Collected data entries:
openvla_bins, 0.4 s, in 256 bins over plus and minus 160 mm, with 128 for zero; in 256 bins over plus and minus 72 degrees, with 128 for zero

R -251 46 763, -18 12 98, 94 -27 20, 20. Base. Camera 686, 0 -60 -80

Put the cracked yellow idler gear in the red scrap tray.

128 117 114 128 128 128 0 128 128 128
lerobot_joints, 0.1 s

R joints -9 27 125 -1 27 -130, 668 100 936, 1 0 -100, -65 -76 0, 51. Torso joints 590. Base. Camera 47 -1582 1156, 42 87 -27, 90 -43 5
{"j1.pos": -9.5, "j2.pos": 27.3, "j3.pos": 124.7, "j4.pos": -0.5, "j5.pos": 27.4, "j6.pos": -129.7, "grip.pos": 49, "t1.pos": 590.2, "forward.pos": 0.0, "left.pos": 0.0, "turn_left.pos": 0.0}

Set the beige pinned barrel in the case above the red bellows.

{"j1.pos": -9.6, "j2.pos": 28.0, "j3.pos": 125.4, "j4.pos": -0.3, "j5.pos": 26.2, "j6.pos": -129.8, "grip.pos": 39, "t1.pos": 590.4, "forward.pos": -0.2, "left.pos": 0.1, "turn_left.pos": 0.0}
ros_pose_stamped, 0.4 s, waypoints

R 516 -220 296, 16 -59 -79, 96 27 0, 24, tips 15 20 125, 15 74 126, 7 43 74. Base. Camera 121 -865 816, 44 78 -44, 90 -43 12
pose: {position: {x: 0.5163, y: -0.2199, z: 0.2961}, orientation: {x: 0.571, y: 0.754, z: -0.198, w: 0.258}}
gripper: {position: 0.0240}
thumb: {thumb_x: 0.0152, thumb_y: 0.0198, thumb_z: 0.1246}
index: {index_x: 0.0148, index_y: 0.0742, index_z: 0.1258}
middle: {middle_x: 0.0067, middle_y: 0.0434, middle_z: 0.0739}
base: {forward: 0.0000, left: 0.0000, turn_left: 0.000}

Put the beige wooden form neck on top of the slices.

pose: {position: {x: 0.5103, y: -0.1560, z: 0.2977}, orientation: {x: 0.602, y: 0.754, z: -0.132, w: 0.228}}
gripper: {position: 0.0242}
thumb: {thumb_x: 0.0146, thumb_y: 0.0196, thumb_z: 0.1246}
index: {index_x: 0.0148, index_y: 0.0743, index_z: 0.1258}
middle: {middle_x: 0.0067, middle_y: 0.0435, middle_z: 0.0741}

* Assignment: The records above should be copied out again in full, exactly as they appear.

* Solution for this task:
openvla_bins, 0.4 s, in 256 bins over plus and minus 160 mm, with 128 for zero; in 256 bins over plus and minus 72 degrees, with 128 for zero

R -251 46 763, -18 12 98, 94 -27 20, 20. Base. Camera 686, 0 -60 -80

Put the cracked yellow idler gear in the red scrap tray.

128 117 114 128 128 128 0 128 128 128
lerobot_joints, 0.1 s

R joints -9 27 125 -1 27 -130, 668 100 936, 1 0 -100, -65 -76 0, 51. Torso joints 590. Base. Camera 47 -1582 1156, 42 87 -27, 90 -43 5
{"j1.pos": -9.5, "j2.pos": 27.3, "j3.pos": 124.7, "j4.pos": -0.5, "j5.pos": 27.4, "j6.pos": -129.7, "grip.pos": 49, "t1.pos": 590.2, "forward.pos": 0.0, "left.pos": 0.0, "turn_left.pos": 0.0}

Set the beige pinned barrel in the case above the red bellows.

{"j1.pos": -9.6, "j2.pos": 28.0, "j3.pos": 125.4, "j4.pos": -0.3, "j5.pos": 26.2, "j6.pos": -129.8, "grip.pos": 39, "t1.pos": 590.4, "forward.pos": -0.2, "left.pos": 0.1, "turn_left.pos": 0.0}
ros_pose_stamped, 0.4 s, waypoints

R 516 -220 296, 16 -59 -79, 96 27 0, 24, tips 15 20 125, 15 74 126, 7 43 74. Base. Camera 121 -865 816, 44 78 -44, 90 -43 12
pose: {position: {x: 0.5163, y: -0.2199, z: 0.2961}, orientation: {x: 0.571, y: 0.754, z: -0.198, w: 0.258}}
gripper: {position: 0.0240}
thumb: {thumb_x: 0.0152, thumb_y: 0.0198, thumb_z: 0.1246}
index: {index_x: 0.0148, index_y: 0.0742, index_z: 0.1258}
middle: {middle_x: 0.0067, middle_y: 0.0434, middle_z: 0.0739}
base: {forward: 0.0000, left: 0.0000, turn_left: 0.000}

Put the beige wooden form neck on top of the slices.

pose: {position: {x: 0.5103, y: -0.1560, z: 0.2977}, orientation: {x: 0.602, y: 0.754, z: -0.132, w: 0.228}}
gripper: {position: 0.0242}
thumb: {thumb_x: 0.0146, thumb_y: 0.0196, thumb_z: 0.1246}
index: {index_x: 0.0148, index_y: 0.0743, index_z: 0.1258}
middle: {middle_x: 0.0067, middle_y: 0.0435, middle_z: 0.0741}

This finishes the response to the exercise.